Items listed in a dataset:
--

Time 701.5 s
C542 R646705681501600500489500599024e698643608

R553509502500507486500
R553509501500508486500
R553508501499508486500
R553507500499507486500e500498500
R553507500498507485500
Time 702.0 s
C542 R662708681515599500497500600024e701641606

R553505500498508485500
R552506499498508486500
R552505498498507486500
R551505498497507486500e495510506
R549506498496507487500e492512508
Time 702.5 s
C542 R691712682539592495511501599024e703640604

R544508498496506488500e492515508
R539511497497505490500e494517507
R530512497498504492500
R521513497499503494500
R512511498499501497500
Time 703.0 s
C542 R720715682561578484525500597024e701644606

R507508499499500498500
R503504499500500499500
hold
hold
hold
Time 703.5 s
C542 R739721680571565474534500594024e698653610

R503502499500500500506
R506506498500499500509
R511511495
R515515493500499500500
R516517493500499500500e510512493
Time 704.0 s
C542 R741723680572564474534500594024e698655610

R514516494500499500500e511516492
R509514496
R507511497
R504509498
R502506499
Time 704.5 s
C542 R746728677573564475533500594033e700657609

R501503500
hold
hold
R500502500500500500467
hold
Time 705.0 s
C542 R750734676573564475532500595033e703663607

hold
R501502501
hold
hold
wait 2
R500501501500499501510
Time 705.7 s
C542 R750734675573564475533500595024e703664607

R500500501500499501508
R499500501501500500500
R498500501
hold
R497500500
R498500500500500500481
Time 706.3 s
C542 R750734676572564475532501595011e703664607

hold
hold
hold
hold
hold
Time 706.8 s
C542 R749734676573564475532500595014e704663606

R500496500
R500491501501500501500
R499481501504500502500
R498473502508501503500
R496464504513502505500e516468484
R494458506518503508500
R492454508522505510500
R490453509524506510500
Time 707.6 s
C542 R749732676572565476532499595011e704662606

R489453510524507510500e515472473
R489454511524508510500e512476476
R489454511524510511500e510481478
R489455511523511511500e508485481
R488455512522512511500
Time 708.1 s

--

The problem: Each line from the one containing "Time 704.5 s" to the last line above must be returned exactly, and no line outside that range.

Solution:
Time 704.5 s
C542 R746728677573564475533500594033e700657609

R501503500
hold
hold
R500502500500500500467
hold
Time 705.0 s
C542 R750734676573564475532500595033e703663607

hold
R501502501
hold
hold
wait 2
R500501501500499501510
Time 705.7 s
C542 R750734675573564475533500595024e703664607

R500500501500499501508
R499500501501500500500
R498500501
hold
R497500500
R498500500500500500481
Time 706.3 s
C542 R750734676572564475532501595011e703664607

hold
hold
hold
hold
hold
Time 706.8 s
C542 R749734676573564475532500595014e704663606

R500496500
R500491501501500501500
R499481501504500502500
R498473502508501503500
R496464504513502505500e516468484
R494458506518503508500
R492454508522505510500
R490453509524506510500
Time 707.6 s
C542 R749732676572565476532499595011e704662606

R489453510524507510500e515472473
R489454511524508510500e512476476
R489454511524510511500e510481478
R489455511523511511500e508485481
R488455512522512511500
Time 708.1 s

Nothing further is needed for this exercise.